This work investigates the effect of adsorbent geometry on diffusion mechanisms assuming form factors as a new approach in the conception of mass transfer model. Experimental nickel adsorption on activated carbon and sugarcane bagasse were selected as case studies. According to SEM images, the activated carbon geometry can be approximated as a sphere with sphericity of 0.47, while the sugarcane bagasse geometry was considered an infinite cylinder. In both cases, the equilibrium data were suitable elucidated by Sips isotherm and the thermodynamic parameters revealed exothermic and spontaneous adsorption process. The numerical solution of the diffusional model was developed and presented in detail considering the geometry of each case study. Finite difference approximations and nonlinear least squares methods have been successfully used to estimate and predict the dynamic adsorption behavior in terms of mass transfer phenomena. It was observed that the adsorption rate was influenced by the geometry and textural characteristics of the adsorbents. Both surface diffusion (70%) and pore volume diffusion (30%) presented a significant contribution in the activated carbon adsorption. However, only surface diffusion (97%) was significant in the sugarcane bagasse adsorption, since its porosity is three times lower than activated carbon.
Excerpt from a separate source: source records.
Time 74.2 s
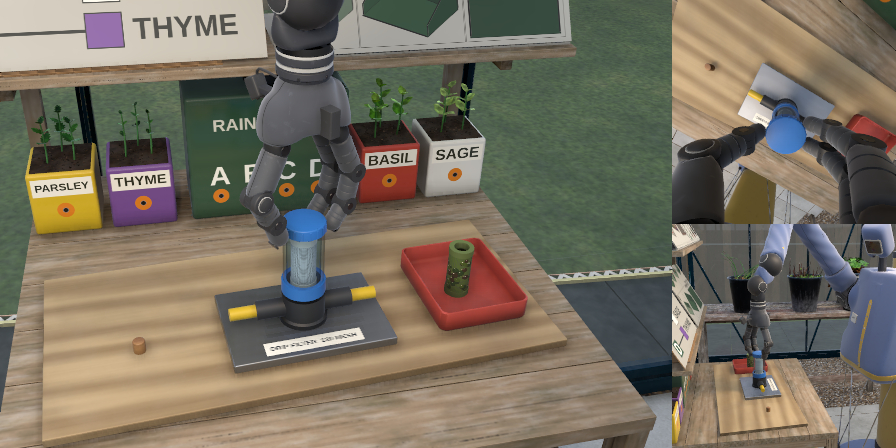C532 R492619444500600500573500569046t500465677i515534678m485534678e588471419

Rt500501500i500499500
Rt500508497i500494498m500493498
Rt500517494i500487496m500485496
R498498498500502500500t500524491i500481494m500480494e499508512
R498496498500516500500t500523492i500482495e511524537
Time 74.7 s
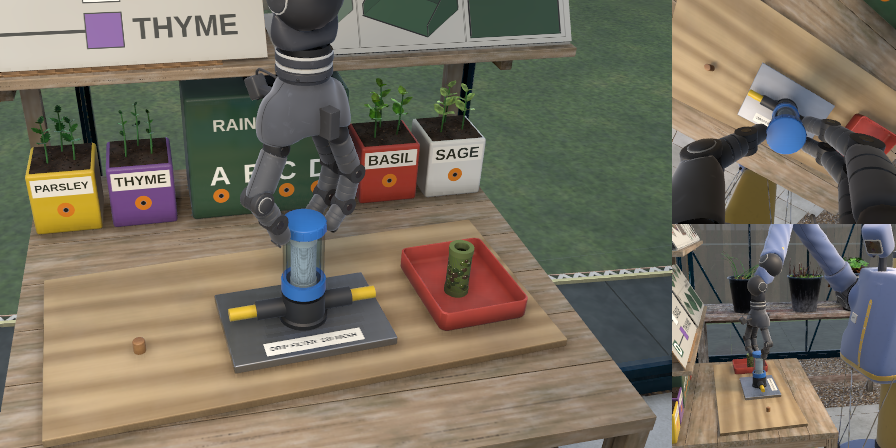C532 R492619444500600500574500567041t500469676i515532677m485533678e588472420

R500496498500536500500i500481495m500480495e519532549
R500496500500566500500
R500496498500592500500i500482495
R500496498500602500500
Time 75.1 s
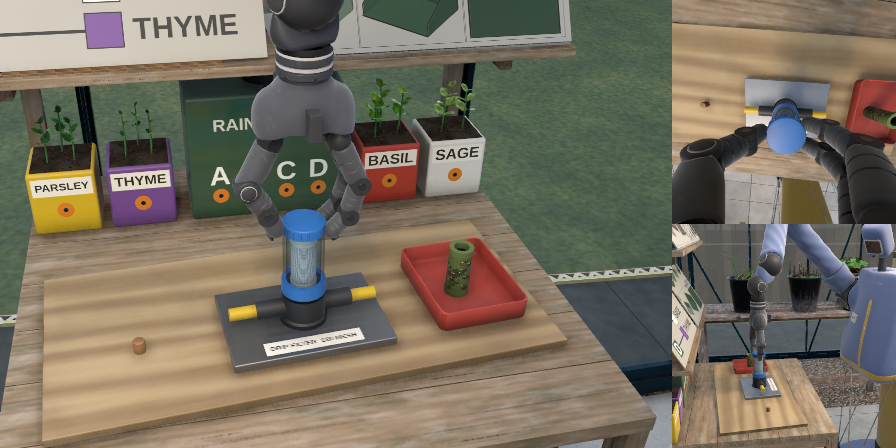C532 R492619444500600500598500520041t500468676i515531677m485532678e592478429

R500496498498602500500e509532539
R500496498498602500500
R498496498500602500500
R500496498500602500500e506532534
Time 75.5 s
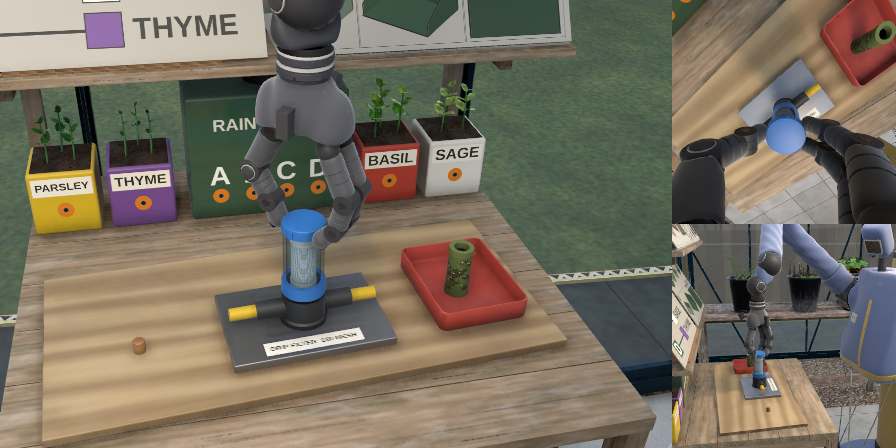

这项工作研究吸附剂的几何形状对扩散机理的影响，假设形式因素是传质模型概念中的一种新方法。案例研究选择了在活性炭和甘蔗渣上的镍吸附实验。根据SEM图像，活性炭的几何形状可以近似为球形度为0.47的球体，而甘蔗渣的几何形状则被认为是无限圆柱体。在两种情况下，均可以通过Sips等温线阐明平衡数据，并且热力学参数显示出放热和自发吸附过程。考虑到每个案例研究的几何形状，开发并详细介绍了扩散模型的数值解。有限差分近似和非线性最小二乘法已成功地用于根据传质现象估算和预测动态吸附行为。观察到吸附速率受吸附剂的几何形状和结构特征的影响。表面扩散（70％）和孔体积扩散（30％）都对活性炭的吸附有重要贡献。然而，由于甘蔗渣的孔隙率比活性炭低三倍，因此在甘蔗渣吸附中仅表面扩散（97％）很明显。表面扩散（70％）和孔体积扩散（30％）都对活性炭的吸附有重要贡献。然而，由于甘蔗渣的孔隙率比活性炭低三倍，因此在甘蔗渣吸附中仅表面扩散（97％）很明显。表面扩散（70％）和孔体积扩散（30％）都对活性炭的吸附有重要贡献。然而，由于甘蔗渣的孔隙率比活性炭低三倍，因此在甘蔗渣吸附中仅表面扩散（97％）很明显。